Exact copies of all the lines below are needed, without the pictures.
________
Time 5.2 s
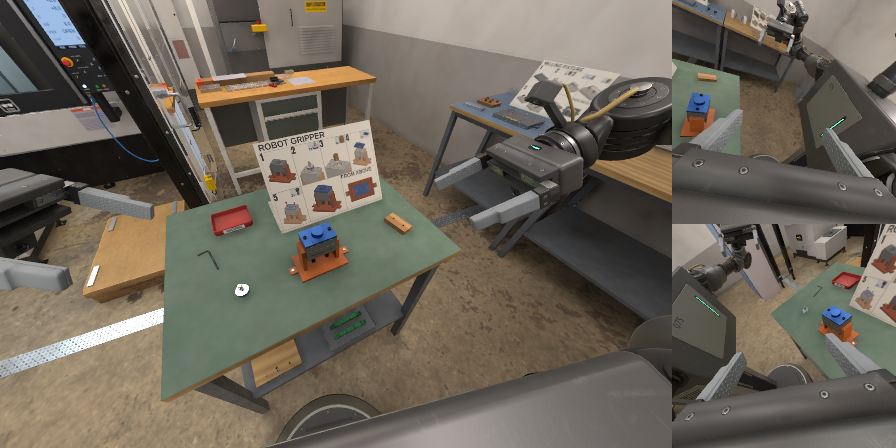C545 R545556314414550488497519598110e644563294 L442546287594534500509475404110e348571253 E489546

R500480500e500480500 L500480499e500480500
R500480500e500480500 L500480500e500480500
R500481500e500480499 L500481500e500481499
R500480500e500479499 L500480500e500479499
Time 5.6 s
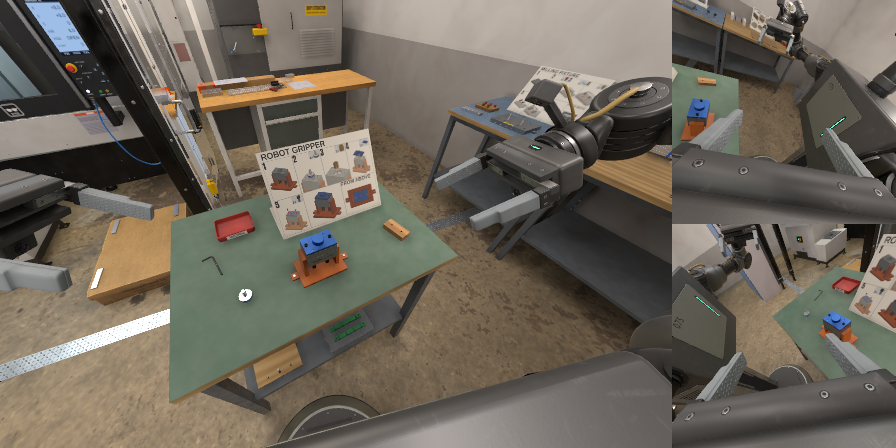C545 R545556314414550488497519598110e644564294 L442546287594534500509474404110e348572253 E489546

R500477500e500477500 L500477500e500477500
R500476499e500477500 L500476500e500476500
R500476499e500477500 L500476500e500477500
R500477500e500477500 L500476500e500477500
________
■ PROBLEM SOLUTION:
Time 5.2 s
C545 R545556314414550488497519598110e644563294 L442546287594534500509475404110e348571253 E489546

R500480500e500480500 L500480499e500480500
R500480500e500480500 L500480500e500480500
R500481500e500480499 L500481500e500481499
R500480500e500479499 L500480500e500479499
Time 5.6 s
C545 R545556314414550488497519598110e644564294 L442546287594534500509474404110e348572253 E489546

R500477500e500477500 L500477500e500477500
R500476499e500477500 L500476500e500476500
R500476499e500477500 L500476500e500477500
R500477500e500477500 L500476500e500477500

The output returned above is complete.